I was puzzled at first. “I mean your handwriting,” he added.

I said I had none of my own writing on me.

“Bring paper and a pen,” and Alenitsin handed me a pen.

“What shall I write?”

“What you please,” said the clerk; “write, Upon investigation it turned out.

The Governor looked at the writing and said with a sarcastic smile, “Well, we shan’t ask you to correspond with the Tsar.”

§2

While I was still at Perm, I had heard much about Tufáyev, but the reality far surpassed all my expectations.

There is no person or thing too monstrous for the conditions of Russian life to produce.

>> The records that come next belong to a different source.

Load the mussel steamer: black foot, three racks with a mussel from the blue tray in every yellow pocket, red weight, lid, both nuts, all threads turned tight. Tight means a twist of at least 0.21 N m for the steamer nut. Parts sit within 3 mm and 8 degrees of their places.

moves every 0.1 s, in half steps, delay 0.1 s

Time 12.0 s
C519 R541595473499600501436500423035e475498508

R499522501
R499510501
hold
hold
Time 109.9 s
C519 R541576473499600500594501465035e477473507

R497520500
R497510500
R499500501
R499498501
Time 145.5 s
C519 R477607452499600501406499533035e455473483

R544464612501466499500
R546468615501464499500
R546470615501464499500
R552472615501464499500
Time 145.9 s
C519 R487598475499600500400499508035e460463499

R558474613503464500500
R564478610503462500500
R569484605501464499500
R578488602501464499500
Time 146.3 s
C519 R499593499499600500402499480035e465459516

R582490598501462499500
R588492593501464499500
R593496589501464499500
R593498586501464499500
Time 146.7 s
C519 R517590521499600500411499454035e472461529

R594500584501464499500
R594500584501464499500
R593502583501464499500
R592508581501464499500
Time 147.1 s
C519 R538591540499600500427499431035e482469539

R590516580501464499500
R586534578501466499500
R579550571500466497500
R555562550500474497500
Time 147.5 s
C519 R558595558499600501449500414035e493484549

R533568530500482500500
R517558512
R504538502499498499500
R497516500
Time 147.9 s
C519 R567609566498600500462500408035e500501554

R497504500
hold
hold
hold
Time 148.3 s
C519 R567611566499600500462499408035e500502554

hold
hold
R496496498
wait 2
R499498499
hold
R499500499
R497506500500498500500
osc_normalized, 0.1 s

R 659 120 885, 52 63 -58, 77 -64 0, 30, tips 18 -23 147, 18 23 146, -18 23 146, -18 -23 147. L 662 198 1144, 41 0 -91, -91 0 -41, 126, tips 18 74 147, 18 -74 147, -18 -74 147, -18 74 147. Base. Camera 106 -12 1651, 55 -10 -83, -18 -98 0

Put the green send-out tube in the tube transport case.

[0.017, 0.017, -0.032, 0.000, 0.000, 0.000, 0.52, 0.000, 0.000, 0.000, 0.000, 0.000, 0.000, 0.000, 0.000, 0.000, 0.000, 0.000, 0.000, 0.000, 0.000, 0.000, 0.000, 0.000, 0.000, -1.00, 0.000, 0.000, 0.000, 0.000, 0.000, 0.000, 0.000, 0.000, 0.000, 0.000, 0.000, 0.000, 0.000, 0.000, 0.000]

He was born at Tobolsk. His father was, I believe, an exile and belonged to the lowest and poorest class of free Russians. At thirteen he joined a band of strolling players, who wandered from fair to fair, dancing on the tight rope, turning somersaults, and so on. With them he went all the way from Tobolsk to the Polish provinces, making mirth for the lieges. He was arrested there on some charge unknown to me, and then, because he had no passport, sent back on foot to Tobolsk as a vagabond, together with a gang of convicts. His mother was now a widow and living in extreme poverty; he rebuilt the stove in her house with his own hands, when it came to pieces. He had to seek a trade of some kind; the boy learned to read and write and got employment as a clerk in the town office. Naturally quick-witted, he had profited by the variety of his experience; he had learned much from the troupe of acrobats, and as much from the gang of convicts in whose company he had tramped from one end of Russia to the other. He soon became a sharp man of business.